Chevy’s TrailBlazer to Blaze Through Indonesia Soon

By webadmin on 06:09 pm Jul 07, 2012
Category Archive

Ariefin Makaminan

General Motors aims to set a new path with its latest sport utility vehicle, the Chevrolet TrailBlazer, now available in Thailand and slated to hit the Indonesian market soon.

Those who have driven a Chevrolet in the past decade might remember a similarly named SUV, the Blazer, but rest assured that the new model is not a remake of its predecessor. And it’s certainly not a regular car for the masses.

Successful, adventurous drivers seem to be the target for the TrailBlazer, a full-sized seven-seater based somewhat on the Chevrolet Colorado’s double-cabin pickup truck design.

Before the new model comes to the archipelago, the US automaker invited me to Thailand to see it firsthand and take it out for a spin. I was first struck by the car’s size — about 4.9 meters long and 1.9 meters wide, allowing for plenty of space inside. A ground clearance of 0.27 meters also makes the TrailBlazer sky high and very safe for off-road use.

The headlights and tail lights on the upgraded trim model, or LT model, give the car a rugged look, while the high-end trim model, or LTZ, comes with projector headlights and LED tail lights for a more macho and modern style. The TrailBlazer features a double-grill hood and comes in a range of colors, including “summit white,” “black sapphire” and “sizzle red.”

The car feels spacious on the inside. The dashboard seems logical, though the speedometer and tachometer are a bit small for a car this size. The climate control feature is easy to use, but the automatic air-conditioning feature is only available with the LTZ model. You’ll also find more than 30 compartments and two large glove compartments for storage.

I took the car out for a drive through Bangkok, which in some ways is similar to driving in Jakarta. Despite its huge dimensions, the TrailBlazer was agile enough to wind through the small and congested streets, though I noticed some other drivers seemed intimidated by its sheer presence on the road.

Like most American cars, the TrailBlazer offers soft suspension and a solid design. As I drove on a route of highways and twisted roads, including some with bad potholes, I never tired; the suspension was clearly created for comfort, ironing out every pothole or irregularity in the road for a smooth drive.

The soft setup does compensate with a large body roll, which might not be fun if you’re used to European handling. But if you’ve never experienced American touring comfort, I would say this is the best large SUV, offering far more comfort than its competition.

And what kind of engine powers it along? The TrailBlazer comes with a four-cylinder Duramax turbo-diesel engine, either 2.5 liters or 2.8 liters, and it has the most power and torsion in its class. This engine is the best-selling engine in Thailand, though it may seem sluggish for those unaccustomed to a laid-back driving style. Still, once you push down on the gas pedal, it can really rev like crazy.

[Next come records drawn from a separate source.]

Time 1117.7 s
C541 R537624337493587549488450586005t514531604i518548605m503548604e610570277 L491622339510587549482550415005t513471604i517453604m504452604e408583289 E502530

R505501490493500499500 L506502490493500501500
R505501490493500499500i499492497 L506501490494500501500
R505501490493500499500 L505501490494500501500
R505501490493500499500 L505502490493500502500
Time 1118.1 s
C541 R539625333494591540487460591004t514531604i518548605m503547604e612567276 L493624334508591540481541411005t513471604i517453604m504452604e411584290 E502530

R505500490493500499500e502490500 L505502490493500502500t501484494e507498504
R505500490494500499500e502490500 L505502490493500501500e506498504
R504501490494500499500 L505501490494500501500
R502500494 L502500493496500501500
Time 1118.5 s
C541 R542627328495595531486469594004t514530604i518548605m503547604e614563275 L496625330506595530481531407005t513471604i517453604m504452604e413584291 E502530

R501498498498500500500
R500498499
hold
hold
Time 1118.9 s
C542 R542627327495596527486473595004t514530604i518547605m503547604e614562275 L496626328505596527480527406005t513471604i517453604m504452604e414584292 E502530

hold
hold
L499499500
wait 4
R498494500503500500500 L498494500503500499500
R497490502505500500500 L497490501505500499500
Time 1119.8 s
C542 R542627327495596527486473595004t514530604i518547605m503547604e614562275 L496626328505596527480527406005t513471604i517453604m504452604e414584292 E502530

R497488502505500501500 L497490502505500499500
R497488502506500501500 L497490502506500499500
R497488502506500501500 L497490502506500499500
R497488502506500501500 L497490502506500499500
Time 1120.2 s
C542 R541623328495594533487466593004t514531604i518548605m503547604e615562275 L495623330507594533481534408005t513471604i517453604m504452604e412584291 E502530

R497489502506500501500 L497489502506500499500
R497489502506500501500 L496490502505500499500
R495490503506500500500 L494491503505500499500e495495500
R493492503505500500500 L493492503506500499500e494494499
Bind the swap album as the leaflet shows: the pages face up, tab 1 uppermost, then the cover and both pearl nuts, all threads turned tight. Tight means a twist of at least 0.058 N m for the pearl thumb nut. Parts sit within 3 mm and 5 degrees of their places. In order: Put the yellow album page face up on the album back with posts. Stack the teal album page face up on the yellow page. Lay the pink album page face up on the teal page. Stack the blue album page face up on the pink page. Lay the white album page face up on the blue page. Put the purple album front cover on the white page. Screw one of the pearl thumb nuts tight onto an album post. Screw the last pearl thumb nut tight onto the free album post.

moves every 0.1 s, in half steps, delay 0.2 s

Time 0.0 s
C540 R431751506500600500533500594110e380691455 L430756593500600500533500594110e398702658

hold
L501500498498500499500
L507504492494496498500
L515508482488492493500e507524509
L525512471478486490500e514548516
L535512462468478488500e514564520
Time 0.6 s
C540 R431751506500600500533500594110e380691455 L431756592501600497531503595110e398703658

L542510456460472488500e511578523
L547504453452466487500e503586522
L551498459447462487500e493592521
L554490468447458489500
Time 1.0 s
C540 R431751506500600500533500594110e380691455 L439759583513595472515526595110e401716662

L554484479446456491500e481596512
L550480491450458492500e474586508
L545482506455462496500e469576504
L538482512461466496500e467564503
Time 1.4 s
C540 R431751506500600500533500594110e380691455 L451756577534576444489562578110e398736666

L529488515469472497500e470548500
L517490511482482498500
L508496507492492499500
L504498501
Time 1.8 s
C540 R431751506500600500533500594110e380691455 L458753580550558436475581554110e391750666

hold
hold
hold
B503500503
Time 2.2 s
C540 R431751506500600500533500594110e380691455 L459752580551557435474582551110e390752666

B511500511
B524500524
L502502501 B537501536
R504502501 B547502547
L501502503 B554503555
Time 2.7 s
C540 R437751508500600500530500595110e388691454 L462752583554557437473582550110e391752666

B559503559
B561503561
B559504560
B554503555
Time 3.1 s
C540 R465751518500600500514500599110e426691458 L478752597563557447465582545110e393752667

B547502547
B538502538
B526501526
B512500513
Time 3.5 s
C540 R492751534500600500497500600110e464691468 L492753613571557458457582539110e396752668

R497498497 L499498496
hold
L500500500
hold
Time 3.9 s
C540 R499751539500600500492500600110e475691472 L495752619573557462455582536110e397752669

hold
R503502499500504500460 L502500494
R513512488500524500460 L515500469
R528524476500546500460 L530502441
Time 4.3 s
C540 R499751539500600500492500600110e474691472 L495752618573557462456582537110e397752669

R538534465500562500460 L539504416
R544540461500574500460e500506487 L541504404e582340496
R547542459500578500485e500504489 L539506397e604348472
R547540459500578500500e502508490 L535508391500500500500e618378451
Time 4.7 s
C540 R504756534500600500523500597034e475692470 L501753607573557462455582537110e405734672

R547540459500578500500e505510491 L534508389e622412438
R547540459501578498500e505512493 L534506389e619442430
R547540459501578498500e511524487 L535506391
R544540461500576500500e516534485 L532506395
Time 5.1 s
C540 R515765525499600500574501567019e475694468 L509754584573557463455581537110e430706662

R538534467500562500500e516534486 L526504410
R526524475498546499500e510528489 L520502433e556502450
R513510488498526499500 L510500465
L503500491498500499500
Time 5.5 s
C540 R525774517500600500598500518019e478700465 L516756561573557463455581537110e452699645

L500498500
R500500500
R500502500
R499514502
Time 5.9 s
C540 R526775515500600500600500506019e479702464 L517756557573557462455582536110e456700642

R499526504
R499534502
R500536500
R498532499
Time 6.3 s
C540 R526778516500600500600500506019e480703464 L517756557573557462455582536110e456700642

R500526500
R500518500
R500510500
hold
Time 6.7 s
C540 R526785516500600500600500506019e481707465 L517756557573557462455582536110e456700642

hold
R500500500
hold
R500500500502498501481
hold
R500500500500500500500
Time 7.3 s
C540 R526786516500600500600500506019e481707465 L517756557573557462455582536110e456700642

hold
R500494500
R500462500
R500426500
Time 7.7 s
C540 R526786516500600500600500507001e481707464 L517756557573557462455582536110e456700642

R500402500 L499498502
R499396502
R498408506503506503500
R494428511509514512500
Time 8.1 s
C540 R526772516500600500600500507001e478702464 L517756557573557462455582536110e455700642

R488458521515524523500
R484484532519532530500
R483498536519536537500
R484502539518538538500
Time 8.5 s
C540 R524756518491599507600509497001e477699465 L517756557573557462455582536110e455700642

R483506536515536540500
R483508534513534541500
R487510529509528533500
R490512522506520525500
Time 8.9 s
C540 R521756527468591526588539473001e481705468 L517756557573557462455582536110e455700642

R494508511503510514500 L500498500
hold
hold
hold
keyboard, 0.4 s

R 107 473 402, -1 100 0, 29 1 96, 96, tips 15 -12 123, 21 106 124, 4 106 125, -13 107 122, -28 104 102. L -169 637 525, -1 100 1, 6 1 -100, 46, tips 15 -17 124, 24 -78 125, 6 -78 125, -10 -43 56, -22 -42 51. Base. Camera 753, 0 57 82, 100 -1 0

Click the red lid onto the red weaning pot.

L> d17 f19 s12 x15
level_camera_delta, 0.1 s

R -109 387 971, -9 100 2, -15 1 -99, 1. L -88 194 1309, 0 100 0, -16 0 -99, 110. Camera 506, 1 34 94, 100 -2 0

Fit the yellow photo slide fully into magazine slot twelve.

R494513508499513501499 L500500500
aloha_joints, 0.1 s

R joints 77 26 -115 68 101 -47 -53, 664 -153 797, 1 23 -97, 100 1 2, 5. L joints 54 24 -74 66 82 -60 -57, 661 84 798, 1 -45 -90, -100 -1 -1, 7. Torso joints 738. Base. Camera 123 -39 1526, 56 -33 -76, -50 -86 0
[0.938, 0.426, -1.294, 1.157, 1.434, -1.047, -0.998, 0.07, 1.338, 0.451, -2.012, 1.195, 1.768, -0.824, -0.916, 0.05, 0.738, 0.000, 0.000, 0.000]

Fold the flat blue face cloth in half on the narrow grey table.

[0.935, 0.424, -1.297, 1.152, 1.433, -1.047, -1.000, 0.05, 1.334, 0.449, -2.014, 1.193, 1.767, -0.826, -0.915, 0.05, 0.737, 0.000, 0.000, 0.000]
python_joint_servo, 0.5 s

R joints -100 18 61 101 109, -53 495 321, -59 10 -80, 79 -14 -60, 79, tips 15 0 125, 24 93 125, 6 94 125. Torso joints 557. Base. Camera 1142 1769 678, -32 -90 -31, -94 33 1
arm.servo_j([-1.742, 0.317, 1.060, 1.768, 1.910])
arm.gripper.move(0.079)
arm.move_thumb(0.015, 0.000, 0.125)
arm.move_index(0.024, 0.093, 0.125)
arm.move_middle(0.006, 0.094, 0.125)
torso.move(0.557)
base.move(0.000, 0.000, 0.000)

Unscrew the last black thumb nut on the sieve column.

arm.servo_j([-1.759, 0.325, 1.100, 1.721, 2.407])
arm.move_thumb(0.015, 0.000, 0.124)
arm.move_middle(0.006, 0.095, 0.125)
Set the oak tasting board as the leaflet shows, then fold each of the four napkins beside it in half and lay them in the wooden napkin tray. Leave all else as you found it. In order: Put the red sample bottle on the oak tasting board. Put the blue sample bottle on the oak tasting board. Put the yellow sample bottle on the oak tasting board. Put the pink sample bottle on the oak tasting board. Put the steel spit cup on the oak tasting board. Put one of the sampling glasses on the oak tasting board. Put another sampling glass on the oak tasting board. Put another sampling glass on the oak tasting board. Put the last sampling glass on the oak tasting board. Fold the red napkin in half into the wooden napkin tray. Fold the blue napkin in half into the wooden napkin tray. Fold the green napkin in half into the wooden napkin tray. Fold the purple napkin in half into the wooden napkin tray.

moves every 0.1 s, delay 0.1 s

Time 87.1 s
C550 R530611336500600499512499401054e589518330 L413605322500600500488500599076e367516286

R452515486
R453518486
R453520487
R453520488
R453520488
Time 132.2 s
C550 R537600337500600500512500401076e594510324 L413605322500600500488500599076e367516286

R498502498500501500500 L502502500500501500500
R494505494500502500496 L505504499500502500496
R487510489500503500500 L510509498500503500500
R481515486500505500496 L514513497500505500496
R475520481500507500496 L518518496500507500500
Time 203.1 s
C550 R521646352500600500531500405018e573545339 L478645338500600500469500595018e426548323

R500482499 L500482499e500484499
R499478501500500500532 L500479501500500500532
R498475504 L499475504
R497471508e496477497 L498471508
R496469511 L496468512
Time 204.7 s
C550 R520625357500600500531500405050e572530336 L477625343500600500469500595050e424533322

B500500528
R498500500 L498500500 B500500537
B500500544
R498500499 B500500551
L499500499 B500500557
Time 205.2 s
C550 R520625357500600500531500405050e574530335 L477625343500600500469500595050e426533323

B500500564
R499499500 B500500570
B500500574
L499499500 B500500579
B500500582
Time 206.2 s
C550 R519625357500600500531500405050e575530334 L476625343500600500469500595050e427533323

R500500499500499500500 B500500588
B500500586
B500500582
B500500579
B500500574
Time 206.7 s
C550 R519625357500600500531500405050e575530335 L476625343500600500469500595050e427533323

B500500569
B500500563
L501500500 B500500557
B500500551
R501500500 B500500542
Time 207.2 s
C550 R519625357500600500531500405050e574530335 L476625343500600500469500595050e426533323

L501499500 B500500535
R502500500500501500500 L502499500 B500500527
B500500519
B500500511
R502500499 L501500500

With about 180 horsepower, the 2.8-liter engine gets maximum torque of about 470 newton meters thanks to the variable geometry turbocharger and a six-speed automatic transmission (in manual, it can get only 440 newton meters). The 2.5-liter engine boasts a maximum power output of 150 horsepower and torque of 350 newton meters, and for the Indonesian market, it will probably be the favorite.

To test out the TrailBlazer’s off-road flair, I took it to Farm Chokchai, which spans more than 1,600 hectares. I tried two features, hill descent control and hill start assist, which are standard on the LTZ to assist on steep off-road descents and keep the car steady while stopped on inclines. Both performed well.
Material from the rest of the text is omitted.